As we move closer to implementation of the California Consumer Privacy Act of 2018 (“CCPA”), companies should consider how the new law could affect their operations in multiple ways – including, for example, data collected through their employee benefit plans.
As we have previously reported, the CCPA applies broadly to any for-profit business that meets certain thresholds and that collects personal information regarding consumers. While use of the term “consumer” may suggest a particular type of relationship, the term is defined broadly to include any California resident – and as a result, in its current form the CCPA also will apply to information collected by covered businesses about their California employees. Whether the CCPA also applies to data collected about California residents under employee benefit plans of covered businesses will likely depend in part on the type of plan:
- Health Plans. As we have previously posted, the CCPA was amended in September 2018. One of the key changes made at that time was the addition of an exemption for protected health information (“PHI”) collected by a covered entity or business associate subject to the HIPAA privacy rules. Because employer-sponsored health plans are HIPAA-covered entities, any PHI held by a self-insured plan and subject to HIPAA will be outside the reach of the CCPA. The exemption also applies to PHI held by business associates, such as third-party administrators for health plans. However, certain other health-related information that is held by an employer outside of the health plan – such as information related to disability benefits or sick leave – is not covered by this exemption.
- Retirement and other ERISA Plans. The CCPA does not specifically address its application to benefit plans not covered by HIPAA. For plans that are subject to the Employee Retirement Income Security Act of 1974 (“ERISA”), such as 401(k) plans and other qualified retirement plans, it is possible that the CCPA could be preempted by ERISA – but unlike the health plan exemption, it is not clear from the statute.
- In general, ERISA preempts state laws that govern a central matter of plan administration or that impermissibly interfere with nationally uniform plan administration. For example, in its 2016 decision in Gobeille v. Liberty Mutual Insurance Company, the U.S. Supreme Court held that ERISA preempted a Vermont law requiring various entities, including self-insured plans and third party administrators, to report payments relating to health care claims and other information regarding health care services.
- The CCPA imposes new requirements regarding retention and deletion of personal information, and certain disclosures regarding use of personal information. Because reporting, disclosure and recordkeeping are key areas of regulation under ERISA, it is possible the law could be preempted on the basis that it impermissibly interferes with plan administration.
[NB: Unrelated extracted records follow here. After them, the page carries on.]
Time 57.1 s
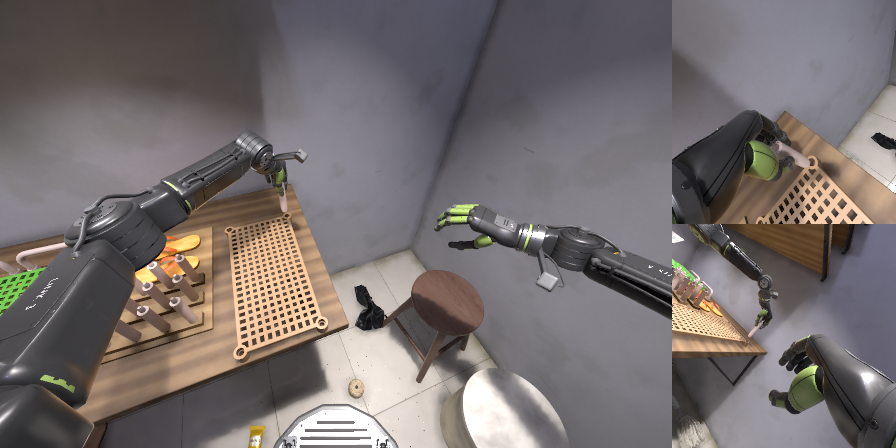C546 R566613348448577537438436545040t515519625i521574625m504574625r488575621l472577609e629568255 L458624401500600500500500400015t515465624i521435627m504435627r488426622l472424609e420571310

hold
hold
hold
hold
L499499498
In the absence of further guidance, however, it is not certain to what extent preemption would apply – and it is also possible that a court could find that ERISA preempts some aspects of the law but not others.
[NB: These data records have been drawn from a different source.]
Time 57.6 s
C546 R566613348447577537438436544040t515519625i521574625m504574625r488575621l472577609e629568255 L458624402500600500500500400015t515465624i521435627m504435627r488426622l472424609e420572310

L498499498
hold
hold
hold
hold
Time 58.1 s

- Non-ERISA Benefits and Employment Practices. Even if the CCPA is ultimately determined to be preempted in the context of ERISA plans, it will still apply to data collection by an employer in its capacity as an employer, as well as data related to benefits and policies not covered by ERISA. This includes information collected by an employer in connection with administering vacation, sick leave, paid time off or leaves of absence. Other benefits that are generally not subject to ERISA include health savings accounts, dependent care flexible spending accounts, many short-term disability plans and certain voluntary benefits.
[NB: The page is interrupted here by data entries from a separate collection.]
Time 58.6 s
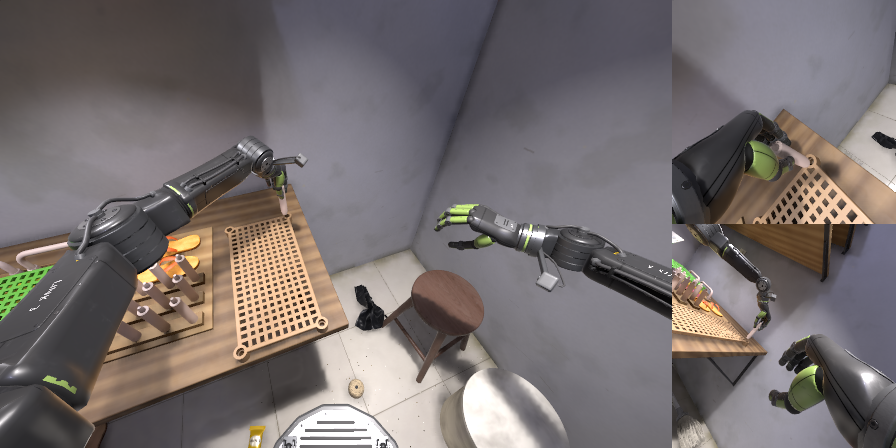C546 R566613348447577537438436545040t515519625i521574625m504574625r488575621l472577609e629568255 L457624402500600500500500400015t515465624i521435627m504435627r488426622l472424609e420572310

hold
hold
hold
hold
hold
The California State Legislature is expected to consider more changes to the CCPA in 2019 – so we may receive more guidance about the application of the law in the employment context. In the meantime, employers and benefit plan sponsors subject to the CCPA will want to consider how the new law could apply to their own benefit plans and the data of their plan participants and beneficiaries. Since many plans are administered by third party record-keepers, employers and plan sponsors may also want to reach out to their vendors to ask about any plans being put in place to comply with the CCPA.